To perform a separation, a portion of the exhaust stream can be introduced into a PSA system. The portion of the exhaust stream can be withdrawn from an exhaust system at a location after the temperature and pressure of the exhaust stream have been modified (and/or after desired temperature and pressure have been obtained) for use as part of the input gas flow to the combustion reaction. At such point in the system, the exhaust stream can have a temperature from about 100° C. to about 600° C., e.g., from about 300° C. to about 550° C., from about 300° C. to about 500° C., from about 300° C. to about 450° C., from about 300° C. to about 400° C., from about 350° C. to about 600° C., from about 350° C. to about 550° C., from about 350° C. to about 500° C., from about 350° C. to about 450° C., from about 400° C. to about 600° C., from about 400° C. to about 550° C., from about 400° C. to about 500° C., from about 425° C. to about 600° C., from about 425° C. to about 550° C., from about 425° C. to about 500° C., from about 425° C. to about 460° C., from about 450° C. to about 600° C., from about 450° C. to about 550° C., from about 500° C. to about 600° C. Additionally or alternately, the temperature can be at least about 100° C., e.g., at least about 120° C., at least about 300° C., at least about 400° C., or at least about 440° C. Further additionally or alternately, the temperature can be about 575° C. or less, about 550° C. or less, about 500° C. or less, about 475° C. or less, about 460° C. or less, or about 440° C. or less. Still further additionally or alternately, the pressure of the exhaust stream can be at least about 10 bara (about 1.0 MPaa), e.g., at least about 15 bara (about 1.5 MPaa), at least about 20 bara (about 2.0 MPaa), at least about 25 bara (about 2.5 MPaa), or at least about 30 bara (about 3.0 MPaa). Yet further additionally or alternately, the pressure can be about 60 bara (6.0 MPaa) or less, e.g., about 50 bara (about 5.0 MPaa) or less, about 40 bara (about 4.0 MPaa) or less, about 35 bara (about 3.5 MPaa) or less, about 30 bara (about 3.0 MPaa) or less, about 25 bara (about 2.5 MPaa) or less, or about 22.5 bara (about 2.25 MPaa) or less. In some alternative aspects, other locations for withdrawing the portion of the exhaust stream can be selected, so long as the withdrawn portion has similar temperature and pressure values.

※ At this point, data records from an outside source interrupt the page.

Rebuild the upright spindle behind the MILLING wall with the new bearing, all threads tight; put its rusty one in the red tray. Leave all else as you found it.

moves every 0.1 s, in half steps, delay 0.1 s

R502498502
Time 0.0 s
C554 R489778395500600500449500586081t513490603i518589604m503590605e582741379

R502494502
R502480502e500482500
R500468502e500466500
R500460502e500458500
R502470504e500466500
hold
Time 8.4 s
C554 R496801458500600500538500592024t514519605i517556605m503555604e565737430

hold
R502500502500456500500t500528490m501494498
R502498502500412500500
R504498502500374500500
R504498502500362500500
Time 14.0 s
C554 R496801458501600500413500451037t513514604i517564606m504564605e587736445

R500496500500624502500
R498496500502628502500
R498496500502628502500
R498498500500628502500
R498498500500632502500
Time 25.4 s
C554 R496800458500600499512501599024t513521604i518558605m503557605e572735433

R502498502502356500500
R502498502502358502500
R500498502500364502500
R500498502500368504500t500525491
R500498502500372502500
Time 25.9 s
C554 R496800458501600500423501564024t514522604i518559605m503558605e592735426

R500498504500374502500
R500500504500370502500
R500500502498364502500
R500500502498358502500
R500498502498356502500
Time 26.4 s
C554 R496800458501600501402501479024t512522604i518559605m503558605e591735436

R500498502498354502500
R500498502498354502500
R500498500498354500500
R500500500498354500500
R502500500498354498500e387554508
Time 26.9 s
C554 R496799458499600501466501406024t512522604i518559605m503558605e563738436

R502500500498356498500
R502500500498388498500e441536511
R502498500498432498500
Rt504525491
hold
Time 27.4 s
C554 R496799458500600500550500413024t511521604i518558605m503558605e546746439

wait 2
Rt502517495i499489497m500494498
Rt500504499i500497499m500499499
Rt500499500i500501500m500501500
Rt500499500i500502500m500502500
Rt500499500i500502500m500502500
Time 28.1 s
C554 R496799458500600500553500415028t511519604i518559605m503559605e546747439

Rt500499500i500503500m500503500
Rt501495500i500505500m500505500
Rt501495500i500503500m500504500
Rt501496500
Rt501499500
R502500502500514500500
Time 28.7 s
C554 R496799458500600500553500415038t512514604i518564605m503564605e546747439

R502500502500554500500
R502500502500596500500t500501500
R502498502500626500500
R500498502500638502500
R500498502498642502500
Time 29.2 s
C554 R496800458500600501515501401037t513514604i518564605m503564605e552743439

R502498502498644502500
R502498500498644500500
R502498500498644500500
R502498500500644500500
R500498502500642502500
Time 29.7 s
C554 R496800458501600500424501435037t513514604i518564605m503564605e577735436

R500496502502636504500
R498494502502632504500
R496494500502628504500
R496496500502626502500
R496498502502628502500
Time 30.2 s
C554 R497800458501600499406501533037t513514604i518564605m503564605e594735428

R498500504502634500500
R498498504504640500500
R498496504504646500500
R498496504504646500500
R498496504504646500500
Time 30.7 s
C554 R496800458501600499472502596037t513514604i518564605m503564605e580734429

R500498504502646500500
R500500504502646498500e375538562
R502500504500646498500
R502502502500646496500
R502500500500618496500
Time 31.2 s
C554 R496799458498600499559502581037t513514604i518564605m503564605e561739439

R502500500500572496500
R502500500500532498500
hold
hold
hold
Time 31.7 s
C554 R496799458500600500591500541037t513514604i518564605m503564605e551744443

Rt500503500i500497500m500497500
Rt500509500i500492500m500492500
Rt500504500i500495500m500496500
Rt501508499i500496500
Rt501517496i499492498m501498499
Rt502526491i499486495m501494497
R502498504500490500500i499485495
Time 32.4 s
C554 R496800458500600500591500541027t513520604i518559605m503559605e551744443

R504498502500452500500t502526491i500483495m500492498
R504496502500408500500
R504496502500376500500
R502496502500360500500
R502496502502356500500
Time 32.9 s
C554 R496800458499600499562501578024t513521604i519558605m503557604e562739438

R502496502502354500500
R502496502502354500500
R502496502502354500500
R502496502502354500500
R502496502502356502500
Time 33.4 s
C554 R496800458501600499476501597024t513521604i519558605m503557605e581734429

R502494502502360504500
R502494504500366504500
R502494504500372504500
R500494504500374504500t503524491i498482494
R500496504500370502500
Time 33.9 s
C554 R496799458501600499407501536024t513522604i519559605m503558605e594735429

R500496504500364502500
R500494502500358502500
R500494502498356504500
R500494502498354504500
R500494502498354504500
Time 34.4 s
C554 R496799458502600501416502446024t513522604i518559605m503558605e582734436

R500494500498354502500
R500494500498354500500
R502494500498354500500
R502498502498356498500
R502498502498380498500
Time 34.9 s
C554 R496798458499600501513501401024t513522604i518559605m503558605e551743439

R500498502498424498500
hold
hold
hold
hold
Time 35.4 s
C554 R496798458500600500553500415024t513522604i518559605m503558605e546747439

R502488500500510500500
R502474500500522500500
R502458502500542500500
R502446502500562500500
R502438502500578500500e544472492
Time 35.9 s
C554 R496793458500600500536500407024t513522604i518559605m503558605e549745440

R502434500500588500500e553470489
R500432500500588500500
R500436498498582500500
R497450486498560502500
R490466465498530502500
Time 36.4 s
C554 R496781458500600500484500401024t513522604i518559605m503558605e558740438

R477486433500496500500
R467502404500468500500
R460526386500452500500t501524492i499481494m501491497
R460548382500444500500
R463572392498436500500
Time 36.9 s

In some aspects, the exhaust stream can be introduced into the PSA system at a separation temperature and a separation pressure that can correspond to the temperature and pressure of the exhaust stream upon exit from the fuel-rich combustion. However, some variation in temperature and/or pressure may occur between withdrawal of the portion of the exhaust stream from the system and introduction of the exhaust stream into the PSA system. For example, the separation temperature for the portion of the exhaust stream introduced into the PSA system can differ from the temperature in the system by about 20° C. or less, e.g., by about 15° C. or less or by about 10° C. or less. It is noted that, although having the same temperature for the separation temperature and the temperature in the exhaust stream (i.e., a difference of approximately 0° C.) is included within the enumerated differences, in some rare embodiments the temperature differences can optionally exclude 0° C. Additionally or alternately, the separation pressure for the portion of the exhaust stream introduced into the PSA system can differ from the pressure in the system by about 5 bar (0.5 MPa) or less, e.g., about 2 bara (0.2 MPa) or less, about 1 bara (about 0.1 MPa) or less, or about 0.5 bar (about 50 kPa) or less.
With reference to
After the feed is stopped, the pressure in the CO2 swing adsorption reactor can be reduced, e.g., using one or more blow down processes. In a blow down process, one or both sides of a PSA reactor can be opened to allow pressure to release in the form of a blow down gas stream. The blow down gas stream can generally include a majority portion of N2 and can also typically include some CO2. The amount of adsorbed CO2 released in the blow down process(es) can depend on the nature of the adsorbent. In some conventional PSA reactors, the blow down gas stream can be exhausted from the feed input side of the reactor. Alternatively, one or more blow down gas streams can be exhausted from the product side of the reactor. For example, one option can include having an initial blow down process exiting from the product side of the reactor followed by a second blow down process allowing a gas stream to exit from both sides of the reactor. The blow down process(es) can reduce the pressure in the reactor to a value from about 0.9 bara (about 90 kPaa) to about 3.0 bara (about 0.3 MPaa), e.g., from about 1.0 bara (about 0.1 MPaa) to about 3.0 bara (about 0.3 MPaa), from about 1.1 bara (about 110 kPaa) to about 3.0 bara (about 0.3 MPaa), from about 1.3 bara (about 130 kPaa) to about 3.0 bara (about 0.3 MPaa), from about 0.9 bara (about 90 kPaa) to about 2.6 bara (about 260 kPaa), from about 1.0 bara (about 0.1 MPaa) to about 2.6 bara (about 260 kPaa), from about 1.1 bara (about 110 kPaa) to about 2.6 bara (about 260 kPaa), from about 1.3 bara (about 130 kPaa) to about 2.6 bara (about 260 kPaa), from about 0.9 bara (about 90 kPaa) to about 2.0 bara (about 0.2 MPaa), from about 1.0 bara (about 0.1 MPaa) to about 2.0 bara (about 0.2 MPaa), from about 1.1 bara (about 110 kPaa) to about 2.0 bara (about 0.2 MPaa), or from about 1.3 bara (about 130 kPaa) to about 2.0 bara (about 0.2 MPaa). In many embodiments, maintaining a pressure above atmospheric pressure in the reactor can assist with the adsorbent retaining CO2 until a subsequent purge step when desorption is desired. In some embodiments, the length of time for the blow down processes can be from about 30 seconds to about 120 seconds.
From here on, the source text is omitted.